How long had this thing been growing inside of me? It was impossible to know. I had been avoiding doctors for years, terrified of them after a string of deaths in my family. But suddenly, it all started to make sense: the frequent stomach cramps I’d chalked up to stress. The strange sensation of something tugging on my insides. I’d told the truth when I told my doctor that I wasn’t in pain. But for as long as I could remember, there had been something else. Something more elusive. A persistent feeling that something was wrong.

These last few years, I have worked hard to heal, to stay positive, to change my life. But no matter what I’ve done or how hard I’ve tried, something always, inevitably, pulled me low again.

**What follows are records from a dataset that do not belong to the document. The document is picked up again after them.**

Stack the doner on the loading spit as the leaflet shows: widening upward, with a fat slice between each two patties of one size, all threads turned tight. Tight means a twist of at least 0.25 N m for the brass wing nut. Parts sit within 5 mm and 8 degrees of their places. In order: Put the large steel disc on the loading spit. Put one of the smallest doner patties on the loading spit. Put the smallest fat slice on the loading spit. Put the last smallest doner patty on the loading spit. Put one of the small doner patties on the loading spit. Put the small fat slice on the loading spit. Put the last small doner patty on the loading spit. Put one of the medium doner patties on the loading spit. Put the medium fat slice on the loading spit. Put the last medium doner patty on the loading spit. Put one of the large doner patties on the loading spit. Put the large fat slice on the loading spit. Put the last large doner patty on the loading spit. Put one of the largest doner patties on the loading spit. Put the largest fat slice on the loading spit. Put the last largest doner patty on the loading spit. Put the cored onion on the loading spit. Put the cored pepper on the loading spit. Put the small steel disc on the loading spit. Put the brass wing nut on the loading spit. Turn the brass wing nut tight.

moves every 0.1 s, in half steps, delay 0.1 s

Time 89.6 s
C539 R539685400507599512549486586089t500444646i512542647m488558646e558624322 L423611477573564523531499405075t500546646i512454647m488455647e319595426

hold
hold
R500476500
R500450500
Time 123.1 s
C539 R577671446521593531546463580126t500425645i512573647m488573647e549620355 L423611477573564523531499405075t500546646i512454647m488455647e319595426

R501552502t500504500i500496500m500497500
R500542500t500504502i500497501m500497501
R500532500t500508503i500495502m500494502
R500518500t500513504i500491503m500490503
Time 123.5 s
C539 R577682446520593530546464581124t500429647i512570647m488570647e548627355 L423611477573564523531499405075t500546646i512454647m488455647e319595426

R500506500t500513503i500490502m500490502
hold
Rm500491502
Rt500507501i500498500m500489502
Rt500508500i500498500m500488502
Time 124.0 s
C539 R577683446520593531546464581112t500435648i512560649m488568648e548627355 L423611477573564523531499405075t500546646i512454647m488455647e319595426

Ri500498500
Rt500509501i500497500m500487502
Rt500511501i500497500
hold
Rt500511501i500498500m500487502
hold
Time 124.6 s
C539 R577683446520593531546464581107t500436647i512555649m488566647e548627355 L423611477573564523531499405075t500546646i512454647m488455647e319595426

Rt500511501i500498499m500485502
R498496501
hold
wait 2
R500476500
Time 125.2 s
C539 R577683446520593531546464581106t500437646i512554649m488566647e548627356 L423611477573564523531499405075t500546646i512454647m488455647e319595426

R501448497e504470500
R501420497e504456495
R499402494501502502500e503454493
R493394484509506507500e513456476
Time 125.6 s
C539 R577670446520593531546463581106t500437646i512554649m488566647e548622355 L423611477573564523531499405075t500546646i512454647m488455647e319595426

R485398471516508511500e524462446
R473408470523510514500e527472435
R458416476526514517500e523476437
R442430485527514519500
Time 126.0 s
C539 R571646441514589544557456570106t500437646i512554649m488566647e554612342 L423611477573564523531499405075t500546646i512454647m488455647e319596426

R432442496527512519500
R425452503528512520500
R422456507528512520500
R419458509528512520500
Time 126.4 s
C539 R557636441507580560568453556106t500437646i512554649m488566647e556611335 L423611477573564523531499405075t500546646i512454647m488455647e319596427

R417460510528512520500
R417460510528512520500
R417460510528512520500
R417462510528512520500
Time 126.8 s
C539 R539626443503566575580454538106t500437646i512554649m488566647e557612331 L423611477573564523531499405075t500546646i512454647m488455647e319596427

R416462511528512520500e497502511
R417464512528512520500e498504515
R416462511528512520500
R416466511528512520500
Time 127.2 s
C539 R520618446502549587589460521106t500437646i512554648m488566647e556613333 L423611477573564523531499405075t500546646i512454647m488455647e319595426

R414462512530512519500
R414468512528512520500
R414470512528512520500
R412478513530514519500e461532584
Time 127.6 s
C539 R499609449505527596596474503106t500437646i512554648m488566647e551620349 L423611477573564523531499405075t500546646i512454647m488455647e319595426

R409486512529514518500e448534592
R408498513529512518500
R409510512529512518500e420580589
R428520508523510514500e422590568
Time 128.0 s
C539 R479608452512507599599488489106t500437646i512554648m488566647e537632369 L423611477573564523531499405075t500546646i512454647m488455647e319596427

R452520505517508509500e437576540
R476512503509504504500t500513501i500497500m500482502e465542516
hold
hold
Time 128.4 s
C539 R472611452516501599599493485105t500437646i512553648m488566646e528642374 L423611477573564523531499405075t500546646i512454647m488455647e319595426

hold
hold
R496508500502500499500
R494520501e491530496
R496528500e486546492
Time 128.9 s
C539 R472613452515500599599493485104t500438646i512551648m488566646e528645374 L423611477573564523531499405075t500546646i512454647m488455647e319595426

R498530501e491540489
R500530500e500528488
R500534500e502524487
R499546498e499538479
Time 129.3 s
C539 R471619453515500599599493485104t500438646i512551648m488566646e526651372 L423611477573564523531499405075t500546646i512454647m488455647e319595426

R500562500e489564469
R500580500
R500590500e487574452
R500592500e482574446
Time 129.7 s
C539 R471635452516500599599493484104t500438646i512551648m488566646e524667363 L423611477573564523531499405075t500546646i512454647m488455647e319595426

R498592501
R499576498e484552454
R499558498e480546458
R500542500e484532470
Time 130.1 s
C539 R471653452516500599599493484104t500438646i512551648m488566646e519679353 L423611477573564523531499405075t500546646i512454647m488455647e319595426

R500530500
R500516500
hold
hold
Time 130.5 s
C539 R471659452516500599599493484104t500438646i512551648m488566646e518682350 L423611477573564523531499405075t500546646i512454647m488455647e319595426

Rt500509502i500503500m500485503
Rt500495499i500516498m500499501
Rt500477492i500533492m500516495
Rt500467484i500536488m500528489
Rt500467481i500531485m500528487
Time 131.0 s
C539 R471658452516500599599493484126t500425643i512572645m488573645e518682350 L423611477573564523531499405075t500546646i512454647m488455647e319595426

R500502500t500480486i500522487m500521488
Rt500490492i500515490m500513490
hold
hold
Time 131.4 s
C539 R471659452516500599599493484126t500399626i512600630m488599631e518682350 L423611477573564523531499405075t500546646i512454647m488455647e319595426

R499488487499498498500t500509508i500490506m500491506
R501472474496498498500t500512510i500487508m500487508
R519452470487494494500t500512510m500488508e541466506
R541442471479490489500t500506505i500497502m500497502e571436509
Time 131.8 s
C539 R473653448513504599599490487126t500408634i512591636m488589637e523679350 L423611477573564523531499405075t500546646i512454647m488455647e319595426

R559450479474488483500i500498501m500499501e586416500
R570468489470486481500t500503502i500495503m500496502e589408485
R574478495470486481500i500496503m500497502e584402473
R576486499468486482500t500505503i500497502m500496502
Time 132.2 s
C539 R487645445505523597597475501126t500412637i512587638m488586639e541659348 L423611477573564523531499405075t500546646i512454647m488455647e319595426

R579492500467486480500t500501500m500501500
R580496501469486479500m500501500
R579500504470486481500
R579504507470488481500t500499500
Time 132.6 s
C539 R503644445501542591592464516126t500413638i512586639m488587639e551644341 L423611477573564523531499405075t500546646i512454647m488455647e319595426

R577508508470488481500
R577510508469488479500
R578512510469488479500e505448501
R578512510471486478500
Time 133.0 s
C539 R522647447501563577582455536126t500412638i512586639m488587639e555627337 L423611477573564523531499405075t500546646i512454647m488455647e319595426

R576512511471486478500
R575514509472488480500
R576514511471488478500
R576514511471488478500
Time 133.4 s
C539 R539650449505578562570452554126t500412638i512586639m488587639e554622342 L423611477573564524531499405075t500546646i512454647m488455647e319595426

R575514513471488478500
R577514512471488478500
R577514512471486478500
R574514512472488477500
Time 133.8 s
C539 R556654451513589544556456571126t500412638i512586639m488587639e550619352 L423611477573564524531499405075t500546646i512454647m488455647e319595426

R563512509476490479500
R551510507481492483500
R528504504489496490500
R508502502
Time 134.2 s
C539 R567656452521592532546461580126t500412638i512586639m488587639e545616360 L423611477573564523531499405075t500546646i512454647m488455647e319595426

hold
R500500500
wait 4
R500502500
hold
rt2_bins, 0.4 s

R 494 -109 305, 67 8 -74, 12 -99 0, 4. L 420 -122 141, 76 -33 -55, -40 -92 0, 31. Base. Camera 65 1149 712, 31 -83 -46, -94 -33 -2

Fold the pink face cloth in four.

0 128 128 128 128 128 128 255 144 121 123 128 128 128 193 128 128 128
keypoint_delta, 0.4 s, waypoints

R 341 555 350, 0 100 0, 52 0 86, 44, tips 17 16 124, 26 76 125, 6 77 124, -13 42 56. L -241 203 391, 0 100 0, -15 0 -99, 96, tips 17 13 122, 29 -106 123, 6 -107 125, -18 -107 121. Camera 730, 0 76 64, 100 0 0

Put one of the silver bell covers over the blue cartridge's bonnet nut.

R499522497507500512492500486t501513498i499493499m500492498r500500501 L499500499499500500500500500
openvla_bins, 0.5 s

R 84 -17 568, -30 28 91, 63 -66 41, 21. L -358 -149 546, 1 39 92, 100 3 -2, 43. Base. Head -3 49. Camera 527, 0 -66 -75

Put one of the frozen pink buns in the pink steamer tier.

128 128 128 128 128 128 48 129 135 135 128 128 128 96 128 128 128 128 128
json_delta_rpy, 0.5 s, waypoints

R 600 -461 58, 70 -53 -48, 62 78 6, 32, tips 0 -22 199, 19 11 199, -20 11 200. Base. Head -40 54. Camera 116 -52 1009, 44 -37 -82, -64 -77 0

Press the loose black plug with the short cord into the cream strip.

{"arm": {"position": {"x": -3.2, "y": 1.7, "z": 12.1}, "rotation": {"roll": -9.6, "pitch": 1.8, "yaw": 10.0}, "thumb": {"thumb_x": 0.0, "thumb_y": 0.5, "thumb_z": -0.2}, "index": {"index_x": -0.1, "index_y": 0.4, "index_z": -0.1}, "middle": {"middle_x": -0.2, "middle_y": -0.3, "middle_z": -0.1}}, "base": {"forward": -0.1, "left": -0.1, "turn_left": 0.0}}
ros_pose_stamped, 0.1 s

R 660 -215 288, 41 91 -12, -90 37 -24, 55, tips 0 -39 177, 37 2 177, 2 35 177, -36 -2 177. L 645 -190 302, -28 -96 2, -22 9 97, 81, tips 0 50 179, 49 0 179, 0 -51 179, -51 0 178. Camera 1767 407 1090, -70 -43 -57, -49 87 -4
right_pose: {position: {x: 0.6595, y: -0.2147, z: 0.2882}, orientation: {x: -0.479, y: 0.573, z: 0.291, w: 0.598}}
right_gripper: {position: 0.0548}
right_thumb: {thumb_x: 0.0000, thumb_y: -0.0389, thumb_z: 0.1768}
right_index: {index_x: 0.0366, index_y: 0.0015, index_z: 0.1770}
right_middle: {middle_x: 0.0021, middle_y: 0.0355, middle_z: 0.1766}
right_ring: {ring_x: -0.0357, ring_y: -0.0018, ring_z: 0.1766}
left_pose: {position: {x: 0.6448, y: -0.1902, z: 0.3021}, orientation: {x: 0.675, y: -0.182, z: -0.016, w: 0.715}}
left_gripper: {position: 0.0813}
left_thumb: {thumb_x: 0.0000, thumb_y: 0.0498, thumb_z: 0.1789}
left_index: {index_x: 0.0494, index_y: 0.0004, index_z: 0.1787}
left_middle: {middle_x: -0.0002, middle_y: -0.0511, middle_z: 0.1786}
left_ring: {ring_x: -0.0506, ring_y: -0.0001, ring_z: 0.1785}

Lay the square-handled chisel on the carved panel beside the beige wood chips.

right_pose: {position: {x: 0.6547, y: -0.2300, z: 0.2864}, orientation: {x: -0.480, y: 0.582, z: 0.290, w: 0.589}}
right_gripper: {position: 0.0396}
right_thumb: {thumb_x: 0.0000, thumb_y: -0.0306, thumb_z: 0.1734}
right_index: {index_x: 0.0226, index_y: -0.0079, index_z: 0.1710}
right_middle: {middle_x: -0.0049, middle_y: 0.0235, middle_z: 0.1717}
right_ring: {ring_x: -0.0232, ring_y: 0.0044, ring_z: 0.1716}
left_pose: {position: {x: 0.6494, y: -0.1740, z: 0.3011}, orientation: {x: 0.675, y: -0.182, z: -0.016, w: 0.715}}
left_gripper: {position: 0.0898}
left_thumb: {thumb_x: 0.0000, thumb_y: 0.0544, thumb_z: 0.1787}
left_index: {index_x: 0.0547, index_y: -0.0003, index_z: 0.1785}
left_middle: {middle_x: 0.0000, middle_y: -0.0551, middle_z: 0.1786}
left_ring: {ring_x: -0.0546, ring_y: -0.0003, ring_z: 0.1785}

Over time, I’ve become used to my sadness. I’ve harbored a secret fear that I was permanently broken.

Until last week. Until the endometrioma – a benign mass filled with blood – was cut from my body. And then I began to wonder: what if this thing, this growth, was the physical manifestation of watching my mother slip into madness? What if it had stored up all the memories of my father’s physical decline, my grandmother’s Alzheimer’s Disease, the weeks I sat with my grandfather while he died? What if all the terrible things that happened over the last seven years needed somewhere to go, and this was where they went?

I don’t know if, in the words of Elizabeth Gilbert, the past has passed from me at last. Maybe it never will. And maybe that’s OK. But over the course of this last week – as my pain has subsided and my strength has returned – I have been awed by the power of my own body. I am embarrassed that I have neglected it, and grateful beyond measure to discover that it is healthier and more resilient than I could have imagined.

I still have some hurdles to clear. Some medical tests to pass. And some big decisions to make. But I feel like I’ve been given a second chance. I feel like I’ve turned a corner, one I’m only beginning to understand. And for the first time in a long time, I feel like everything is going to be all right.